The work got more interesting after that. There was still plenty of sweeping and cleaning, but it was always interrupted by something the site managers had told Brian to get done. We moved the port-a-potty from one end of the parking lot to the other — the guy with the shakes got to stand and watch on this job. We hauled materials from the parking lot to the lower floors. We did small repairs and installations, sometimes under Brian’s supervision and sometimes not (the kid from Manor and the door).

Hell, we were a unit. For a few weeks, we were the best damn paid-daily team around. 

Then one day Colorado drove up by himself. 

* * * * *

Brian had been arrested on a criminal trespassing charge. And that was all we got. Max pressed for details, Colorado offered none. The four of us stood there. Then Max looked at me. “You the boss man now.”

I looked at Colorado. He just shook his head. This 50-something experienced worker was willing to defer to me if it meant he didn’t have to talk to management. And so it was at 25 years old, I spent a few weeks in charge of the best day labor crew in Austin. 

Colorado hung around with us after that, and a few days in, he overheard a running argument I had with Max — I would drive down the I-35 access road for a ways on the way back to the hall, rather than risking the short entrance ramps on the lower deck. My old ‘82 Chevy just didn’t have much acceleration. I didn’t know what was wrong, but I couldn’t trust it to get up to speed.

“Catalytic converter is clogged,” Colorado said.

“The what?” I was not and have never been a car guy.

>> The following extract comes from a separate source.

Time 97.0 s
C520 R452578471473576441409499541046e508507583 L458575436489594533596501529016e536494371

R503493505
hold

“Come on over to the trailer tonight,” he said. “I’ll fix you up. Won’t take too long. You buy the beer and I’ll help you out.”

* * * * *

The Congress Mobile Home Park existed then in a swath of Austin that was home to junkyards, tire shops, ramshackle houses and seedy bars. Hill’s Cafe, not too far to the north, was probably the southern edge of respectability. Beverly’s, a few miles south, was the point of no return.

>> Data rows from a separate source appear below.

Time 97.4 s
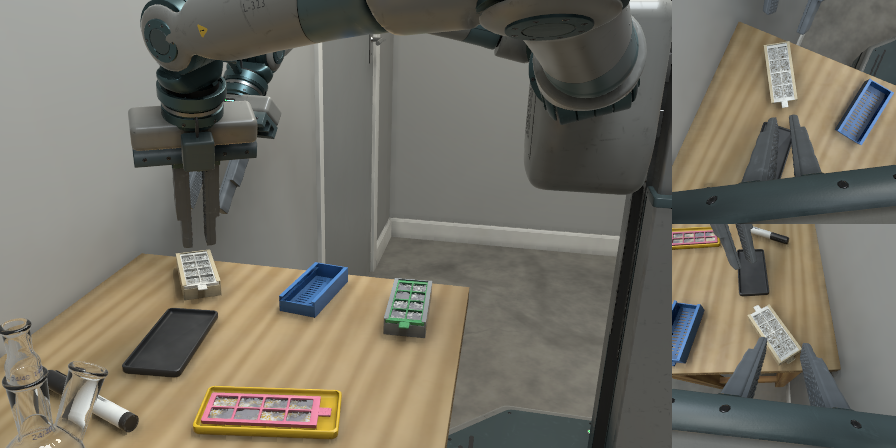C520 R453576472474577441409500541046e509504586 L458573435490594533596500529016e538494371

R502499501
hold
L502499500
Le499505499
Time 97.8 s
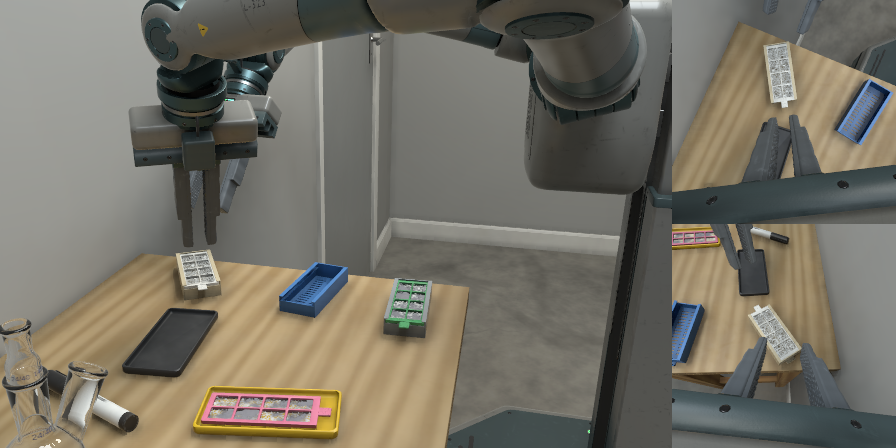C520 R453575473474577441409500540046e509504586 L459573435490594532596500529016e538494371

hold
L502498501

Colorado was sprawled out on the porch of his trailer when I got there at 4 p.m. 

“Let me drive her to the store,” he said. And he listened to the engine tell things only he could hear as we chugged back through the park and up Congress Avenue to a convenience store where he was greeted by name.

Colorado retrieved two six-packs of Busch tallboys, set ‘em on the counter and nodded at me. About $10 with tax — or 25% of my take-home pay for the day. He climbed into the truck and poured two of them into a large insulated mug and drank deeply.

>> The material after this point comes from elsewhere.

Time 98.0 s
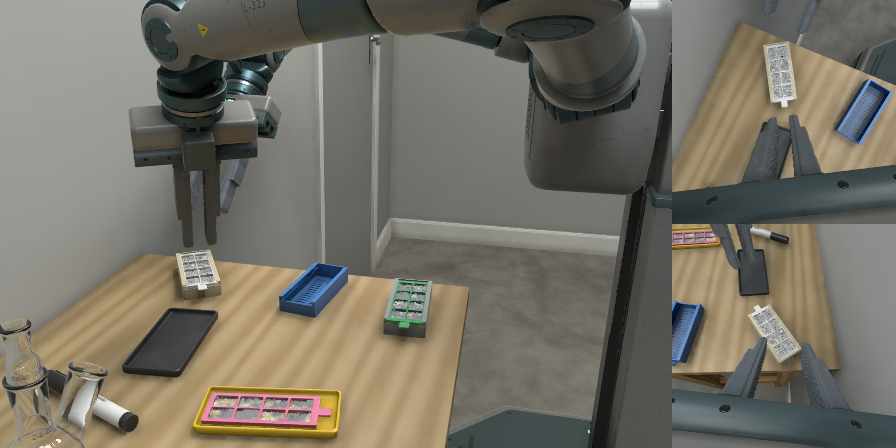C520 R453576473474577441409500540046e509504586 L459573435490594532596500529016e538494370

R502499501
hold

I asked him what his plan was. 

“I’m going to drink this beer and saw that catalytic converter off.”

“Is that legal?”

“Well, don’t run over any cops and they won’t notice.”

“OK.”

And that’s what happened. He climbed under Old Red with a hacksaw and went to it, emerging every once in awhile to tell a story and take large, cartoonish drinks from his mug. When he got tired, I got under the truck for a little sawing and law-breaking of my own.

Finally, about the time it got too dark to continue, the saw broke through the second side and the clogged converter fell with a clank. Colorado emerged, dirty and grinning.

“There you go, boss.”

I thought about the effort he had put in. “Hell, let me pay you some money.”

“Nah,” he said, eyeing the surviving half of my six-pack. “You gonna take those with you?”

“No, you need them. I’m good.”

* * * * *

The rest of my day labor career would unravel over the next couple weeks. I would decide to go visit my parents for Christmas before returning to the journalism world in Southeast Texas. It was good timing — the storage building job was done and they were going to send us to work at some place called “Sun City” next. I would say goodbye to Colorado and I gave Max one of my nicer L.L. Bean jackets to augment his panhandling shirt.

(And, predictably, for the next four years, getting my truck inspected involved asking around until I found somewhere that didn’t lean too hard on the “inspecting” part.)

But at that moment, the night was cool as Old Red rumbled freshly out of the Congress Mobile Home Park and then accelerated up Interstate 35 like a scalded dog. 

At the moment, the night was young. I had $30 left in my pocket. There were bars up north. With a little help from a leathery old ex-miner, I was gonna get there fast.